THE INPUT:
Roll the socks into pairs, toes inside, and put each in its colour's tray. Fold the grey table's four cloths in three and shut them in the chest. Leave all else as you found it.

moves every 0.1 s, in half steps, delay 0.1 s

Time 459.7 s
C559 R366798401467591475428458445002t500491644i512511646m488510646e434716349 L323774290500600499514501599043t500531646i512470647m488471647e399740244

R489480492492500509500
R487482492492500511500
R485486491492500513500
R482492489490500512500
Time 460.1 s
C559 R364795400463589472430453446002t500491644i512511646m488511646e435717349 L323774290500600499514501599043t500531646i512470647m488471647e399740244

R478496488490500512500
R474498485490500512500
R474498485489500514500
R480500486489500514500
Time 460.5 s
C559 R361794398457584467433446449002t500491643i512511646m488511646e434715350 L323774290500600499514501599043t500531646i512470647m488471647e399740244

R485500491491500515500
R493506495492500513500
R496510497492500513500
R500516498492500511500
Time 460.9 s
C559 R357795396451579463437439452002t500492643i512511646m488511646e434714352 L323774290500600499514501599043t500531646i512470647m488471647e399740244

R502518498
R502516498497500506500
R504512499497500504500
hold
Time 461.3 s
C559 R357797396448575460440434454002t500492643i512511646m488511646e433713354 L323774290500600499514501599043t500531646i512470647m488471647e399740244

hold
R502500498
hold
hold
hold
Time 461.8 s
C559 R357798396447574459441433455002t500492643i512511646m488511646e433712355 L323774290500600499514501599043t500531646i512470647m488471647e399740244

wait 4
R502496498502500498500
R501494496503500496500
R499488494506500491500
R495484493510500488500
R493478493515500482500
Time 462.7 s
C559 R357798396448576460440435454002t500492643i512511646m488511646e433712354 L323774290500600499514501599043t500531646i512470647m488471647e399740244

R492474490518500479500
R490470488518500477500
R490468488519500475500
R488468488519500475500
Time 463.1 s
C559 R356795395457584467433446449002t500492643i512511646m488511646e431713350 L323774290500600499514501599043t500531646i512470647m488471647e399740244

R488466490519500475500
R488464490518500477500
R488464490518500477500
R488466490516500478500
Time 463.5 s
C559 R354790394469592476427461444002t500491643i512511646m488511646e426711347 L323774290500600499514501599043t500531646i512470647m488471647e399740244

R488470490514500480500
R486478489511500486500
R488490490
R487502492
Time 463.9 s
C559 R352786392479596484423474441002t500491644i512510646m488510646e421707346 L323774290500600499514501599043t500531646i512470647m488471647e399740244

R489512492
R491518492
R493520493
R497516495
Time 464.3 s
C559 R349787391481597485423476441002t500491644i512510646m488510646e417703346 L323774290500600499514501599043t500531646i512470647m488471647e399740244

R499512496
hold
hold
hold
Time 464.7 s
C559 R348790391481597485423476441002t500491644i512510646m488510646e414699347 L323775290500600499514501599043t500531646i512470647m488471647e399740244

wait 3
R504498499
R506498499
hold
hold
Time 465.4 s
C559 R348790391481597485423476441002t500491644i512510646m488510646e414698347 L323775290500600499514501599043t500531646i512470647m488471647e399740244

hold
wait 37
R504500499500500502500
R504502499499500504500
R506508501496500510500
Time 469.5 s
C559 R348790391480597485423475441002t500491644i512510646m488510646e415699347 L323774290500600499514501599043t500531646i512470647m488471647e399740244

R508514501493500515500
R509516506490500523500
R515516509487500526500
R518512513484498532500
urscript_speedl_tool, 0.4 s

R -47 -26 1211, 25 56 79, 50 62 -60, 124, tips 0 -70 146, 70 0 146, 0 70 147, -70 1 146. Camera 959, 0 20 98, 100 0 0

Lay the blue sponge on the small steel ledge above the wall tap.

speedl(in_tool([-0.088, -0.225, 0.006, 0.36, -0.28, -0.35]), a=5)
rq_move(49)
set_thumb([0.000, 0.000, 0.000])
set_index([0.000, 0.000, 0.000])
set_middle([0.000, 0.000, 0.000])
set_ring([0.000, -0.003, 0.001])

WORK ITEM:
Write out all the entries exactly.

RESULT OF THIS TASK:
Roll the socks into pairs, toes inside, and put each in its colour's tray. Fold the grey table's four cloths in three and shut them in the chest. Leave all else as you found it.

moves every 0.1 s, in half steps, delay 0.1 s

Time 459.7 s
C559 R366798401467591475428458445002t500491644i512511646m488510646e434716349 L323774290500600499514501599043t500531646i512470647m488471647e399740244

R489480492492500509500
R487482492492500511500
R485486491492500513500
R482492489490500512500
Time 460.1 s
C559 R364795400463589472430453446002t500491644i512511646m488511646e435717349 L323774290500600499514501599043t500531646i512470647m488471647e399740244

R478496488490500512500
R474498485490500512500
R474498485489500514500
R480500486489500514500
Time 460.5 s
C559 R361794398457584467433446449002t500491643i512511646m488511646e434715350 L323774290500600499514501599043t500531646i512470647m488471647e399740244

R485500491491500515500
R493506495492500513500
R496510497492500513500
R500516498492500511500
Time 460.9 s
C559 R357795396451579463437439452002t500492643i512511646m488511646e434714352 L323774290500600499514501599043t500531646i512470647m488471647e399740244

R502518498
R502516498497500506500
R504512499497500504500
hold
Time 461.3 s
C559 R357797396448575460440434454002t500492643i512511646m488511646e433713354 L323774290500600499514501599043t500531646i512470647m488471647e399740244

hold
R502500498
hold
hold
hold
Time 461.8 s
C559 R357798396447574459441433455002t500492643i512511646m488511646e433712355 L323774290500600499514501599043t500531646i512470647m488471647e399740244

wait 4
R502496498502500498500
R501494496503500496500
R499488494506500491500
R495484493510500488500
R493478493515500482500
Time 462.7 s
C559 R357798396448576460440435454002t500492643i512511646m488511646e433712354 L323774290500600499514501599043t500531646i512470647m488471647e399740244

R492474490518500479500
R490470488518500477500
R490468488519500475500
R488468488519500475500
Time 463.1 s
C559 R356795395457584467433446449002t500492643i512511646m488511646e431713350 L323774290500600499514501599043t500531646i512470647m488471647e399740244

R488466490519500475500
R488464490518500477500
R488464490518500477500
R488466490516500478500
Time 463.5 s
C559 R354790394469592476427461444002t500491643i512511646m488511646e426711347 L323774290500600499514501599043t500531646i512470647m488471647e399740244

R488470490514500480500
R486478489511500486500
R488490490
R487502492
Time 463.9 s
C559 R352786392479596484423474441002t500491644i512510646m488510646e421707346 L323774290500600499514501599043t500531646i512470647m488471647e399740244

R489512492
R491518492
R493520493
R497516495
Time 464.3 s
C559 R349787391481597485423476441002t500491644i512510646m488510646e417703346 L323774290500600499514501599043t500531646i512470647m488471647e399740244

R499512496
hold
hold
hold
Time 464.7 s
C559 R348790391481597485423476441002t500491644i512510646m488510646e414699347 L323775290500600499514501599043t500531646i512470647m488471647e399740244

wait 3
R504498499
R506498499
hold
hold
Time 465.4 s
C559 R348790391481597485423476441002t500491644i512510646m488510646e414698347 L323775290500600499514501599043t500531646i512470647m488471647e399740244

hold
wait 37
R504500499500500502500
R504502499499500504500
R506508501496500510500
Time 469.5 s
C559 R348790391480597485423475441002t500491644i512510646m488510646e415699347 L323774290500600499514501599043t500531646i512470647m488471647e399740244

R508514501493500515500
R509516506490500523500
R515516509487500526500
R518512513484498532500
urscript_speedl_tool, 0.4 s

R -47 -26 1211, 25 56 79, 50 62 -60, 124, tips 0 -70 146, 70 0 146, 0 70 147, -70 1 146. Camera 959, 0 20 98, 100 0 0

Lay the blue sponge on the small steel ledge above the wall tap.

speedl(in_tool([-0.088, -0.225, 0.006, 0.36, -0.28, -0.35]), a=5)
rq_move(49)
set_thumb([0.000, 0.000, 0.000])
set_index([0.000, 0.000, 0.000])
set_middle([0.000, 0.000, 0.000])
set_ring([0.000, -0.003, 0.001])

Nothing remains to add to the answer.